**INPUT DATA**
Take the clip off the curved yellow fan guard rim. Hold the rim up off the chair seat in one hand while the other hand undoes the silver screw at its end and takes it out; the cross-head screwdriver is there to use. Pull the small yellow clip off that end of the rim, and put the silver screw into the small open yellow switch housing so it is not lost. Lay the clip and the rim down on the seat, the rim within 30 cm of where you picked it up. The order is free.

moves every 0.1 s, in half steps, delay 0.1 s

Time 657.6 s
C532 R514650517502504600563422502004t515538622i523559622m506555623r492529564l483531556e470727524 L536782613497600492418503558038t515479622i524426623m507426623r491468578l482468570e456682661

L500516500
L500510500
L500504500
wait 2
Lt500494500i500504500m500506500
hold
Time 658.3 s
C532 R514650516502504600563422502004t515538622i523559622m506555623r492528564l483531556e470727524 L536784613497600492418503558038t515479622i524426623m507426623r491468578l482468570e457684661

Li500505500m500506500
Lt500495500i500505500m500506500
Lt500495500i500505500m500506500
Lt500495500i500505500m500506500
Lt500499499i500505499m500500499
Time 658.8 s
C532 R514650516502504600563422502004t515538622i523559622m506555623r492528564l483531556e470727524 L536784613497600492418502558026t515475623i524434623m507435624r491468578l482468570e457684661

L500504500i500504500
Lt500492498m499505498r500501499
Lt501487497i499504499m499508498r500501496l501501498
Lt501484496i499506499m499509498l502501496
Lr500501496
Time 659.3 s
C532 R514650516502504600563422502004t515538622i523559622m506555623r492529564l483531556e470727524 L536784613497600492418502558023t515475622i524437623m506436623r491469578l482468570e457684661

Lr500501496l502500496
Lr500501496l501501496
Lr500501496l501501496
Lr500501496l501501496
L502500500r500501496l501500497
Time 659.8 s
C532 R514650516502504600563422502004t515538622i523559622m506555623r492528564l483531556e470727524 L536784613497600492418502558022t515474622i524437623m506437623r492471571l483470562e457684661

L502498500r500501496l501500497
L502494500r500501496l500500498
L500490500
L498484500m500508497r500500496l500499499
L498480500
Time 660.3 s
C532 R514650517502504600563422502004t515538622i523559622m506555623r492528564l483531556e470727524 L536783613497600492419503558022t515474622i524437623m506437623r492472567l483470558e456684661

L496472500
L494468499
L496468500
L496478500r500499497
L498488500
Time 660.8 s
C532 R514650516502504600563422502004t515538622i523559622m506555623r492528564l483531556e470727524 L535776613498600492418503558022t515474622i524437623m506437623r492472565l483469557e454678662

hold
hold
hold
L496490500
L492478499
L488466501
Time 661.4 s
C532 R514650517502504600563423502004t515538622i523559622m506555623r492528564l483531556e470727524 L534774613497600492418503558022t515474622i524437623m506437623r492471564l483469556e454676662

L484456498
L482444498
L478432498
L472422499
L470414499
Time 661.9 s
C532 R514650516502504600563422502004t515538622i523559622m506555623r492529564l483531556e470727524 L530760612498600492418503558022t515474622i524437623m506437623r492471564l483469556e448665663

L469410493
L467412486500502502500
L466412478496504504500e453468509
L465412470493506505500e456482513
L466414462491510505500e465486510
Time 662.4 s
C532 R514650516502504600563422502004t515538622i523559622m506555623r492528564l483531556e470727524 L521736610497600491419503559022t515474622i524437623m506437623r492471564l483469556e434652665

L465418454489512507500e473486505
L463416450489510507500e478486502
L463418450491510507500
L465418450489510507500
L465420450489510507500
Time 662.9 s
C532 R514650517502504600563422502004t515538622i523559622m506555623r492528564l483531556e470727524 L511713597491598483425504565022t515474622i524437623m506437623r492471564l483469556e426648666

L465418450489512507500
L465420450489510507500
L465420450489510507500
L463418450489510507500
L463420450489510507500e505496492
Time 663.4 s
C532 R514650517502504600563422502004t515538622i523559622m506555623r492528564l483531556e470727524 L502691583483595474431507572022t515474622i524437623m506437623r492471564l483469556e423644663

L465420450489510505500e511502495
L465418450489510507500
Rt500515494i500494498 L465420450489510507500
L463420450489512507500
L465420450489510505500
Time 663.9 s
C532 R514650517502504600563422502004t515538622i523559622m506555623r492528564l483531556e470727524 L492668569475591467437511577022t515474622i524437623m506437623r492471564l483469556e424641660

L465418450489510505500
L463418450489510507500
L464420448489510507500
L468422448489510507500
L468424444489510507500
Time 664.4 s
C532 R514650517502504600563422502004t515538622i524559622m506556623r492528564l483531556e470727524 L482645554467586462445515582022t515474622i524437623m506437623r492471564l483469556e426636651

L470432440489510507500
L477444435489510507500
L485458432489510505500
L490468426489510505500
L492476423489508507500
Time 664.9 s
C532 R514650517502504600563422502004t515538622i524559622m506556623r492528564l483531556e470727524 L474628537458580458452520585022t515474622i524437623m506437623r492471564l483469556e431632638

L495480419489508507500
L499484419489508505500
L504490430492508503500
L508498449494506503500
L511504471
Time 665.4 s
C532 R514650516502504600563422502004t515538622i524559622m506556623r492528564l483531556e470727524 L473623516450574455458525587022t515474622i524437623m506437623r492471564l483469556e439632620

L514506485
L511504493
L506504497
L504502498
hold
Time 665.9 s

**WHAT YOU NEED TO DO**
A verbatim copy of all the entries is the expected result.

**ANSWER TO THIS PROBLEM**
Take the clip off the curved yellow fan guard rim. Hold the rim up off the chair seat in one hand while the other hand undoes the silver screw at its end and takes it out; the cross-head screwdriver is there to use. Pull the small yellow clip off that end of the rim, and put the silver screw into the small open yellow switch housing so it is not lost. Lay the clip and the rim down on the seat, the rim within 30 cm of where you picked it up. The order is free.

moves every 0.1 s, in half steps, delay 0.1 s

Time 657.6 s
C532 R514650517502504600563422502004t515538622i523559622m506555623r492529564l483531556e470727524 L536782613497600492418503558038t515479622i524426623m507426623r491468578l482468570e456682661

L500516500
L500510500
L500504500
wait 2
Lt500494500i500504500m500506500
hold
Time 658.3 s
C532 R514650516502504600563422502004t515538622i523559622m506555623r492528564l483531556e470727524 L536784613497600492418503558038t515479622i524426623m507426623r491468578l482468570e457684661

Li500505500m500506500
Lt500495500i500505500m500506500
Lt500495500i500505500m500506500
Lt500495500i500505500m500506500
Lt500499499i500505499m500500499
Time 658.8 s
C532 R514650516502504600563422502004t515538622i523559622m506555623r492528564l483531556e470727524 L536784613497600492418502558026t515475623i524434623m507435624r491468578l482468570e457684661

L500504500i500504500
Lt500492498m499505498r500501499
Lt501487497i499504499m499508498r500501496l501501498
Lt501484496i499506499m499509498l502501496
Lr500501496
Time 659.3 s
C532 R514650516502504600563422502004t515538622i523559622m506555623r492529564l483531556e470727524 L536784613497600492418502558023t515475622i524437623m506436623r491469578l482468570e457684661

Lr500501496l502500496
Lr500501496l501501496
Lr500501496l501501496
Lr500501496l501501496
L502500500r500501496l501500497
Time 659.8 s
C532 R514650516502504600563422502004t515538622i523559622m506555623r492528564l483531556e470727524 L536784613497600492418502558022t515474622i524437623m506437623r492471571l483470562e457684661

L502498500r500501496l501500497
L502494500r500501496l500500498
L500490500
L498484500m500508497r500500496l500499499
L498480500
Time 660.3 s
C532 R514650517502504600563422502004t515538622i523559622m506555623r492528564l483531556e470727524 L536783613497600492419503558022t515474622i524437623m506437623r492472567l483470558e456684661

L496472500
L494468499
L496468500
L496478500r500499497
L498488500
Time 660.8 s
C532 R514650516502504600563422502004t515538622i523559622m506555623r492528564l483531556e470727524 L535776613498600492418503558022t515474622i524437623m506437623r492472565l483469557e454678662

hold
hold
hold
L496490500
L492478499
L488466501
Time 661.4 s
C532 R514650517502504600563423502004t515538622i523559622m506555623r492528564l483531556e470727524 L534774613497600492418503558022t515474622i524437623m506437623r492471564l483469556e454676662

L484456498
L482444498
L478432498
L472422499
L470414499
Time 661.9 s
C532 R514650516502504600563422502004t515538622i523559622m506555623r492529564l483531556e470727524 L530760612498600492418503558022t515474622i524437623m506437623r492471564l483469556e448665663

L469410493
L467412486500502502500
L466412478496504504500e453468509
L465412470493506505500e456482513
L466414462491510505500e465486510
Time 662.4 s
C532 R514650516502504600563422502004t515538622i523559622m506555623r492528564l483531556e470727524 L521736610497600491419503559022t515474622i524437623m506437623r492471564l483469556e434652665

L465418454489512507500e473486505
L463416450489510507500e478486502
L463418450491510507500
L465418450489510507500
L465420450489510507500
Time 662.9 s
C532 R514650517502504600563422502004t515538622i523559622m506555623r492528564l483531556e470727524 L511713597491598483425504565022t515474622i524437623m506437623r492471564l483469556e426648666

L465418450489512507500
L465420450489510507500
L465420450489510507500
L463418450489510507500
L463420450489510507500e505496492
Time 663.4 s
C532 R514650517502504600563422502004t515538622i523559622m506555623r492528564l483531556e470727524 L502691583483595474431507572022t515474622i524437623m506437623r492471564l483469556e423644663

L465420450489510505500e511502495
L465418450489510507500
Rt500515494i500494498 L465420450489510507500
L463420450489512507500
L465420450489510505500
Time 663.9 s
C532 R514650517502504600563422502004t515538622i523559622m506555623r492528564l483531556e470727524 L492668569475591467437511577022t515474622i524437623m506437623r492471564l483469556e424641660

L465418450489510505500
L463418450489510507500
L464420448489510507500
L468422448489510507500
L468424444489510507500
Time 664.4 s
C532 R514650517502504600563422502004t515538622i524559622m506556623r492528564l483531556e470727524 L482645554467586462445515582022t515474622i524437623m506437623r492471564l483469556e426636651

L470432440489510507500
L477444435489510507500
L485458432489510505500
L490468426489510505500
L492476423489508507500
Time 664.9 s
C532 R514650517502504600563422502004t515538622i524559622m506556623r492528564l483531556e470727524 L474628537458580458452520585022t515474622i524437623m506437623r492471564l483469556e431632638

L495480419489508507500
L499484419489508505500
L504490430492508503500
L508498449494506503500
L511504471
Time 665.4 s
C532 R514650516502504600563422502004t515538622i524559622m506556623r492528564l483531556e470727524 L473623516450574455458525587022t515474622i524437623m506437623r492471564l483469556e439632620

L514506485
L511504493
L506504497
L504502498
hold
Time 665.9 s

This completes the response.